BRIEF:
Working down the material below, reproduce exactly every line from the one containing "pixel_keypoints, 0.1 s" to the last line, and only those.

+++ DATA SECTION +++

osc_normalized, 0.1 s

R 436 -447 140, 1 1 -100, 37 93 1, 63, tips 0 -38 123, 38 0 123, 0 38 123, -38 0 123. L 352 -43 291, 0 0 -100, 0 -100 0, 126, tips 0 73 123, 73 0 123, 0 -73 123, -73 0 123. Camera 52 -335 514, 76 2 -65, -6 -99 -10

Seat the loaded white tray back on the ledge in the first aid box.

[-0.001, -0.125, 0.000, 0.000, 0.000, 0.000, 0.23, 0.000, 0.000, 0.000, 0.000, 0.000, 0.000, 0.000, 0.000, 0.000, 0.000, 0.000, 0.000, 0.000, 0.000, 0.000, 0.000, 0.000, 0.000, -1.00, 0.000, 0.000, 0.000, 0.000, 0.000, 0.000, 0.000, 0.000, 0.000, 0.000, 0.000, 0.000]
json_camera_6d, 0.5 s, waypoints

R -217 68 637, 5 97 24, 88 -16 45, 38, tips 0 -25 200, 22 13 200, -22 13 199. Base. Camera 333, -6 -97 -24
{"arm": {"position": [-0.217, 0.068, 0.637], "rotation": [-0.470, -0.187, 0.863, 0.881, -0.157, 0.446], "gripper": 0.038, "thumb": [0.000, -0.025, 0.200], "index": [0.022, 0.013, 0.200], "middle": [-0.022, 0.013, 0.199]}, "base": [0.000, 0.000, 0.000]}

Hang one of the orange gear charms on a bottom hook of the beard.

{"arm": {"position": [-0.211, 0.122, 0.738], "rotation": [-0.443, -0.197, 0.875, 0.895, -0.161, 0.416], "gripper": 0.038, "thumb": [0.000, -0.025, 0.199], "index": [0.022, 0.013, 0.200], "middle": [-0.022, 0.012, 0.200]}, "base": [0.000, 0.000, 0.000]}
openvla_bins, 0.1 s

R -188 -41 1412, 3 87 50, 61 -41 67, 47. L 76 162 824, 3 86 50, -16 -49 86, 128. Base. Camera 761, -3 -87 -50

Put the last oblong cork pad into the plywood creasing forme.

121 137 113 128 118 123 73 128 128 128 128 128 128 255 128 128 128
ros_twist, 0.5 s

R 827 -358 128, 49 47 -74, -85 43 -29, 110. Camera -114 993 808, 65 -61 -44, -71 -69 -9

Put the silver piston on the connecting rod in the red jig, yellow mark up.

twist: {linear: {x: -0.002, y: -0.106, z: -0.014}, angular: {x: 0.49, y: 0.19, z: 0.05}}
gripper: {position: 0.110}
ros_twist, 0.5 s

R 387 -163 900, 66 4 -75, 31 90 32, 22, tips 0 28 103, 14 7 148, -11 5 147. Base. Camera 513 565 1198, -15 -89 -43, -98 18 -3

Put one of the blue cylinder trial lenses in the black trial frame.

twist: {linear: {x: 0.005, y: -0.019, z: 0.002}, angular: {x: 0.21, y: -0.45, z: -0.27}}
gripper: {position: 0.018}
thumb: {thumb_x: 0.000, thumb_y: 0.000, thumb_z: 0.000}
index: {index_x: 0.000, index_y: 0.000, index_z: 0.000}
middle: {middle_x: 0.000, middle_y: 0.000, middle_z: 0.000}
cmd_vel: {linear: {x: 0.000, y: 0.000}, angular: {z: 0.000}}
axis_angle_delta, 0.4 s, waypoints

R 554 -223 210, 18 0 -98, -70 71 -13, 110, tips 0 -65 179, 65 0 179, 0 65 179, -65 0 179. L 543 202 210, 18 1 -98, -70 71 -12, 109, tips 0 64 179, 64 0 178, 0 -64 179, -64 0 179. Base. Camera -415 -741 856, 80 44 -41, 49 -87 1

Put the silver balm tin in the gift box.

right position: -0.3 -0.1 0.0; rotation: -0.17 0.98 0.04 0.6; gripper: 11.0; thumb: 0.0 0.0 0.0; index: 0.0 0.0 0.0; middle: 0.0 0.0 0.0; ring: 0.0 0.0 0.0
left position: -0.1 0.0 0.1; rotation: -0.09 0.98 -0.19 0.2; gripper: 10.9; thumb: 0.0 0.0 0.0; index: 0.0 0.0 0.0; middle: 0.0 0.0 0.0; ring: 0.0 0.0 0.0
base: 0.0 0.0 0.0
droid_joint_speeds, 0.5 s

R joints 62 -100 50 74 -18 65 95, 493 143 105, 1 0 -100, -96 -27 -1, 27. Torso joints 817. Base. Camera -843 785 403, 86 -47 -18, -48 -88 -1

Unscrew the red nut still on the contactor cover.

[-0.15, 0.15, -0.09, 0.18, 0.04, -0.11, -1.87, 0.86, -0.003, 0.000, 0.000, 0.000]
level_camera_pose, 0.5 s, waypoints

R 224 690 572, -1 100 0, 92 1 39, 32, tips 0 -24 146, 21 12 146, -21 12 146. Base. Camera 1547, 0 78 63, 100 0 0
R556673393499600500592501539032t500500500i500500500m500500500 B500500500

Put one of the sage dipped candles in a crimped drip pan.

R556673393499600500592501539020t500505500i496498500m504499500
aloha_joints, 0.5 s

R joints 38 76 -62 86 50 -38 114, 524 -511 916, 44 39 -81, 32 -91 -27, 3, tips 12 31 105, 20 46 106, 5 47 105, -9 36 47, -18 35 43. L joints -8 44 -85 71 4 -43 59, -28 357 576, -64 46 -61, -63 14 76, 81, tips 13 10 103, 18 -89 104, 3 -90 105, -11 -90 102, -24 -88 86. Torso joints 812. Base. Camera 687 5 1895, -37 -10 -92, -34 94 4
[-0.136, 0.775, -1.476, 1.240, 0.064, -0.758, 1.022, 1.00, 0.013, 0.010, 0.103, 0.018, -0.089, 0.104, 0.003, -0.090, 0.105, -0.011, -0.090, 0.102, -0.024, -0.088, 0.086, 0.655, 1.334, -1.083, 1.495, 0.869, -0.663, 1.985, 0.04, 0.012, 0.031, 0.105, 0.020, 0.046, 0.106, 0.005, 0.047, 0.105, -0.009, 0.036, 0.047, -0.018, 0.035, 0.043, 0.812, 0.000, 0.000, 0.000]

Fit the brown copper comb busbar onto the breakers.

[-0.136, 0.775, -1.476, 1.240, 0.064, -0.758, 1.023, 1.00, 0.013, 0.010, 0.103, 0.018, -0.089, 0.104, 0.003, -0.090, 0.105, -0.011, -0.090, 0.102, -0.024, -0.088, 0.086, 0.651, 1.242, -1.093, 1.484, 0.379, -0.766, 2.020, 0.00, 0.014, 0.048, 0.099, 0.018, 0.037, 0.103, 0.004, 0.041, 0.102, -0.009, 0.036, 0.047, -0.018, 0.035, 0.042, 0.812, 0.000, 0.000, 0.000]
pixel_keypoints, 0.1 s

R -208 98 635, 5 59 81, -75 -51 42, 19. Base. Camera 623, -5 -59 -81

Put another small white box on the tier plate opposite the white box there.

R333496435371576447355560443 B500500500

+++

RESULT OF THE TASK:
pixel_keypoints, 0.1 s

R -208 98 635, 5 59 81, -75 -51 42, 19. Base. Camera 623, -5 -59 -81

Put another small white box on the tier plate opposite the white box there.

R333496435371576447355560443 B500500500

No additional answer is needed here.